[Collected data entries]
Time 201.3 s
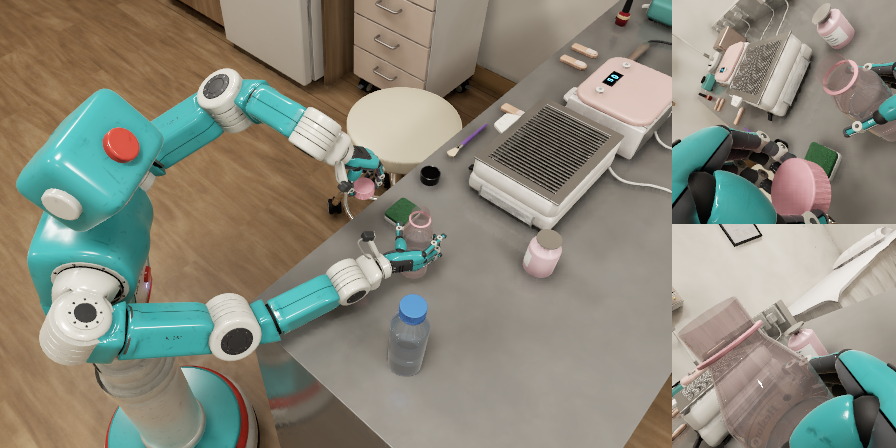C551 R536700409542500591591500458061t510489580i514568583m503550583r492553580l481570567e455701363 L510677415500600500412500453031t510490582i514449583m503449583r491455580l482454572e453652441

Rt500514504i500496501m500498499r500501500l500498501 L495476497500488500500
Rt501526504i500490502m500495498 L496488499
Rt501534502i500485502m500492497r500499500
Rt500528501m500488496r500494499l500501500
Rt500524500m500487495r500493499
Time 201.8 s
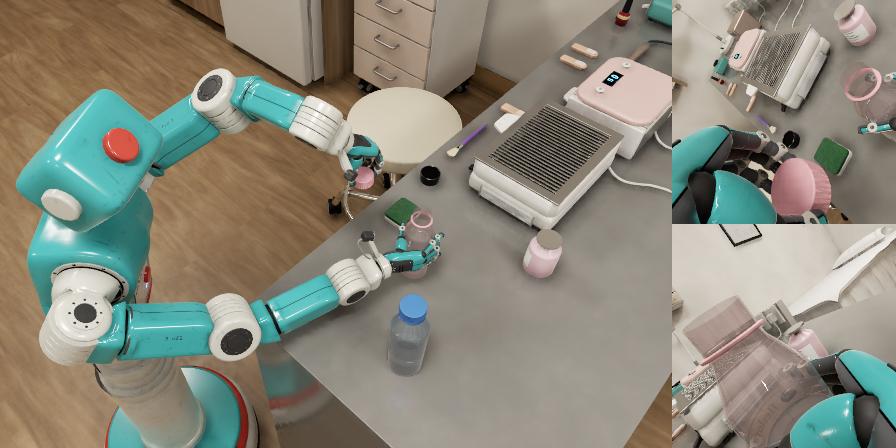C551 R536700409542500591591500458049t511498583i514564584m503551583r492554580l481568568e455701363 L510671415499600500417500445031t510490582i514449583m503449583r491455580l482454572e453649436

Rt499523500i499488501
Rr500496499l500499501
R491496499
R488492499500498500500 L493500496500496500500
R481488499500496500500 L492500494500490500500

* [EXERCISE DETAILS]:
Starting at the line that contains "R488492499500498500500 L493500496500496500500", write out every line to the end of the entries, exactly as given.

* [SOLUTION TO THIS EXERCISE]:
R488492499500498500500 L493500496500496500500
R481488499500496500500 L492500494500490500500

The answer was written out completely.